Should be notice that, using this configuration for focusing (1.4 NA) and collecting (0.5 NA), the combination of a decrease in the SHG related to pure electro-optic effect (expected at the hyperpolarized pole) is competing with the rearrangement of the lobes, that leads to an increase of the SHG. The final result showed the predominant effect of the pattern redistribution.

Finally, the backward-directed SHG was collected in an epi-fluorescence configuration, using the same objective for focusing and for collection. No SHG signal was observed in the backward direction, confirming the lobe arrangement proposed in Fig. 2(a).

3.4. SHG-based estimation of inter-pole nanopore differences

The duration of the SHG transient (average 2±1 ms) suggests the presence of short-lived pores at both cell poles upon electroporation. Yet differences were observed between opposite poles.

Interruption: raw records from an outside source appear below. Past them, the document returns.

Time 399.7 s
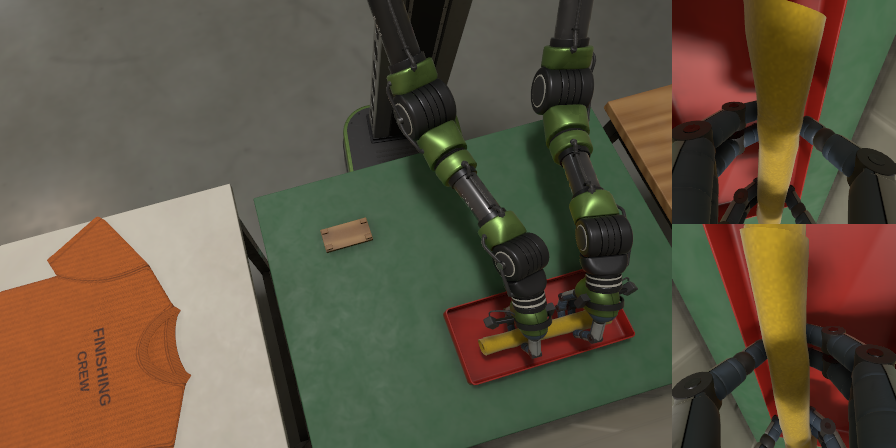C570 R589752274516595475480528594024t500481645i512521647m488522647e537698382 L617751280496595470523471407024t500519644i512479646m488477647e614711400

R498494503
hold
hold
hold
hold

At 40 kV/m the SHG collected at the hyperpolarized and depolarized poles of the cell showed an average transient increase of ∼ 90±20% and 180±20%, respectively (Fig. 4(b) and 3(f)). Previous modeling work by Krassowska et al. [18] estimated the diameter of electroporation induced nanopores at 20 nm and 2 nm for depolarized and hyperpolarized poles respectively. Using these results and the theoretical data from Fig. 2(c) relating pore diameter, densities of pores and SHG signal magnitude, we estimate that the observed SHG transients correspond to densities of 10×10¹³ pores/m² at depolarized and 50×10¹³ pores/m² at the hyperpolarized pole.

We observed a slow buildup of TPF fluorescence at the hyper-polarized pole, over 30 s post-electroporation (Fig. 2(e)), indicating efficient electroporation at the pole with SHG-predicted highest pore density. Such inter-pole SHG and TPF differences are consistent with work by Gabriel et al. and Pucihar et al. [23, 34] experimentally confirming that PI molecules enter the cell mainly through the hyperpolarized pole.

3.5. Electroporation threshold determined from SHG transient

In Fig. 4(c) the magnitude of the SHG transient correlated with electroporation is plotted as a function of voltage pulse value in the range 100–400V, corresponding to 10KV/m–40KV/m. A 3 to 4 fold increase of the SHG signal is observed from 300V to 400V suggesting a threshold for large-scale nanopore formation between 30 KV/m and 40KV/m. Consistent with usual electroporation threshold empirically determined for cultured cells [35].

4. Conclusion

The therapeutic applications of electroporation techniques would greatly benefit from improvements in efficiency and reproducibility of the transfection process as well as from the reduction of irreversible cell damage. Further, cell subtype selectivity in the transfection process based on cell geometry would be advantageous. This is the case of neuronal tissue in which selective transfection of specific neuronal populations, e.g. granular cells versus Purkinje cells in cerebellum, is therapeutically relevant and appears conceivably possible due to well-established differences in cell body and axonal and dendritic tree geometries across cell type.

Transfection success rates can be monitored optically and cell viability assays post-transfection are available. Yet informed optimization of electroporation protocols would be facilitated by access to the phenomena, pore population formation, subserving electroporation, as offered by the SHG described here; examples are the optimization of electrode position in relation to target neuron subpopulation and refinement of voltage amplitude and pulse duration for efficient but low-toxicity transfection.

The SHG technique presented here shows potential for space and time resolved monitoring of membrane dynamics during electroporation. Radiation lobe rearrangement, resulting from redistribution of scatterers in the membrane, can be related to pore population characteristics, shedding light on electroporation, a biophysically complex but promising technique from a therapeutic perspective.